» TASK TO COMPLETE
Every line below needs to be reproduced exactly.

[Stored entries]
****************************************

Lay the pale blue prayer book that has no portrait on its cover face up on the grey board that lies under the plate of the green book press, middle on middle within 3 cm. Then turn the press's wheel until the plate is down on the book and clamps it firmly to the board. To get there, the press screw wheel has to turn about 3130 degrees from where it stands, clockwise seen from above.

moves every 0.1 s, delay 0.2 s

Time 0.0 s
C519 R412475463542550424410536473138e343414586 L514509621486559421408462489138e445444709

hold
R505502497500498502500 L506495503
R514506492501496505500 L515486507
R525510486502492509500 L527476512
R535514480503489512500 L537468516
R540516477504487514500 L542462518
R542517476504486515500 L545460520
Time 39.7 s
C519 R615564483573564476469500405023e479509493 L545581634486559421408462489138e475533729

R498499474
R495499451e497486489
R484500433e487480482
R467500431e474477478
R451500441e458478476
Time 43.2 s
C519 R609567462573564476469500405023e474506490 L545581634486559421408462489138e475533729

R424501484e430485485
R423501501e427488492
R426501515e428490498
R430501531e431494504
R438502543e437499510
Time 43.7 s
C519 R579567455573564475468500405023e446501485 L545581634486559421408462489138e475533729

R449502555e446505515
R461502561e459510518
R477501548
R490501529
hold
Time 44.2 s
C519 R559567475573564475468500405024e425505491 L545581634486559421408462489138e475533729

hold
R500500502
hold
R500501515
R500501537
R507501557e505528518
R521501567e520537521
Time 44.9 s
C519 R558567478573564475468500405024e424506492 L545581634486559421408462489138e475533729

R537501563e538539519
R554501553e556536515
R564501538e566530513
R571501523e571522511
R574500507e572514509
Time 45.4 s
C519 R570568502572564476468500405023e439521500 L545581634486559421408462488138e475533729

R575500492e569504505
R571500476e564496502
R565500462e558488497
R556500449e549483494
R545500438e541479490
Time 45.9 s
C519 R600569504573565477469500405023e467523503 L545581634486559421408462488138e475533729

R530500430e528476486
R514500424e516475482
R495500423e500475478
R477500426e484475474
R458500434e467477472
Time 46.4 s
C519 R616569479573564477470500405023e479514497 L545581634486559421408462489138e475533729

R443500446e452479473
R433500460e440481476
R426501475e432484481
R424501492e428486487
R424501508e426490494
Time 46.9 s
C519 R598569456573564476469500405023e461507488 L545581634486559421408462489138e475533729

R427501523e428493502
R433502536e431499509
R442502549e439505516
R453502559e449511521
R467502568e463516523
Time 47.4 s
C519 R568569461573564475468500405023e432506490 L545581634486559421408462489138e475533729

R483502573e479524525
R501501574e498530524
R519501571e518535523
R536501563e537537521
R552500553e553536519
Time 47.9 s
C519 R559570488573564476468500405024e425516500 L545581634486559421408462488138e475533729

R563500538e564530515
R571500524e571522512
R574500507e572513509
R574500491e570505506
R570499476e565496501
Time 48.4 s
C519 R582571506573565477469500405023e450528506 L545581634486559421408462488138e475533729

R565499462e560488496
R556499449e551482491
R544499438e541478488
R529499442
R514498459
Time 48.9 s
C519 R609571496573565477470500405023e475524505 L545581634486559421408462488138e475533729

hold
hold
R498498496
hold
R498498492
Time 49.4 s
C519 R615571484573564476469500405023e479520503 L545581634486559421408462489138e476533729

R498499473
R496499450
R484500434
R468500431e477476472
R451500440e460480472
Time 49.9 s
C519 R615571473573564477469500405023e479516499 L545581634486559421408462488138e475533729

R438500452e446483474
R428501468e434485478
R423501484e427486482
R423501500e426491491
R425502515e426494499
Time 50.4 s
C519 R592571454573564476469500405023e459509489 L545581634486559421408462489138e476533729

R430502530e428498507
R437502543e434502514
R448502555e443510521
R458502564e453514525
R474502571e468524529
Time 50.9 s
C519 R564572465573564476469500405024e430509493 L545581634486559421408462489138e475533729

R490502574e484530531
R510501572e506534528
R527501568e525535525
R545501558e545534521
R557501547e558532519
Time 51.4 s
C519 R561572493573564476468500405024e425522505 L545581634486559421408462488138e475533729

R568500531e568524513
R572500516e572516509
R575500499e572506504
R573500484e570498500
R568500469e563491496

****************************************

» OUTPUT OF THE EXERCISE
Lay the pale blue prayer book that has no portrait on its cover face up on the grey board that lies under the plate of the green book press, middle on middle within 3 cm. Then turn the press's wheel until the plate is down on the book and clamps it firmly to the board. To get there, the press screw wheel has to turn about 3130 degrees from where it stands, clockwise seen from above.

moves every 0.1 s, delay 0.2 s

Time 0.0 s
C519 R412475463542550424410536473138e343414586 L514509621486559421408462489138e445444709

hold
R505502497500498502500 L506495503
R514506492501496505500 L515486507
R525510486502492509500 L527476512
R535514480503489512500 L537468516
R540516477504487514500 L542462518
R542517476504486515500 L545460520
Time 39.7 s
C519 R615564483573564476469500405023e479509493 L545581634486559421408462489138e475533729

R498499474
R495499451e497486489
R484500433e487480482
R467500431e474477478
R451500441e458478476
Time 43.2 s
C519 R609567462573564476469500405023e474506490 L545581634486559421408462489138e475533729

R424501484e430485485
R423501501e427488492
R426501515e428490498
R430501531e431494504
R438502543e437499510
Time 43.7 s
C519 R579567455573564475468500405023e446501485 L545581634486559421408462489138e475533729

R449502555e446505515
R461502561e459510518
R477501548
R490501529
hold
Time 44.2 s
C519 R559567475573564475468500405024e425505491 L545581634486559421408462489138e475533729

hold
R500500502
hold
R500501515
R500501537
R507501557e505528518
R521501567e520537521
Time 44.9 s
C519 R558567478573564475468500405024e424506492 L545581634486559421408462489138e475533729

R537501563e538539519
R554501553e556536515
R564501538e566530513
R571501523e571522511
R574500507e572514509
Time 45.4 s
C519 R570568502572564476468500405023e439521500 L545581634486559421408462488138e475533729

R575500492e569504505
R571500476e564496502
R565500462e558488497
R556500449e549483494
R545500438e541479490
Time 45.9 s
C519 R600569504573565477469500405023e467523503 L545581634486559421408462488138e475533729

R530500430e528476486
R514500424e516475482
R495500423e500475478
R477500426e484475474
R458500434e467477472
Time 46.4 s
C519 R616569479573564477470500405023e479514497 L545581634486559421408462489138e475533729

R443500446e452479473
R433500460e440481476
R426501475e432484481
R424501492e428486487
R424501508e426490494
Time 46.9 s
C519 R598569456573564476469500405023e461507488 L545581634486559421408462489138e475533729

R427501523e428493502
R433502536e431499509
R442502549e439505516
R453502559e449511521
R467502568e463516523
Time 47.4 s
C519 R568569461573564475468500405023e432506490 L545581634486559421408462489138e475533729

R483502573e479524525
R501501574e498530524
R519501571e518535523
R536501563e537537521
R552500553e553536519
Time 47.9 s
C519 R559570488573564476468500405024e425516500 L545581634486559421408462488138e475533729

R563500538e564530515
R571500524e571522512
R574500507e572513509
R574500491e570505506
R570499476e565496501
Time 48.4 s
C519 R582571506573565477469500405023e450528506 L545581634486559421408462488138e475533729

R565499462e560488496
R556499449e551482491
R544499438e541478488
R529499442
R514498459
Time 48.9 s
C519 R609571496573565477470500405023e475524505 L545581634486559421408462488138e475533729

hold
hold
R498498496
hold
R498498492
Time 49.4 s
C519 R615571484573564476469500405023e479520503 L545581634486559421408462489138e476533729

R498499473
R496499450
R484500434
R468500431e477476472
R451500440e460480472
Time 49.9 s
C519 R615571473573564477469500405023e479516499 L545581634486559421408462488138e475533729

R438500452e446483474
R428501468e434485478
R423501484e427486482
R423501500e426491491
R425502515e426494499
Time 50.4 s
C519 R592571454573564476469500405023e459509489 L545581634486559421408462489138e476533729

R430502530e428498507
R437502543e434502514
R448502555e443510521
R458502564e453514525
R474502571e468524529
Time 50.9 s
C519 R564572465573564476469500405024e430509493 L545581634486559421408462489138e475533729

R490502574e484530531
R510501572e506534528
R527501568e525535525
R545501558e545534521
R557501547e558532519
Time 51.4 s
C519 R561572493573564476468500405024e425522505 L545581634486559421408462488138e475533729

R568500531e568524513
R572500516e572516509
R575500499e572506504
R573500484e570498500
R568500469e563491496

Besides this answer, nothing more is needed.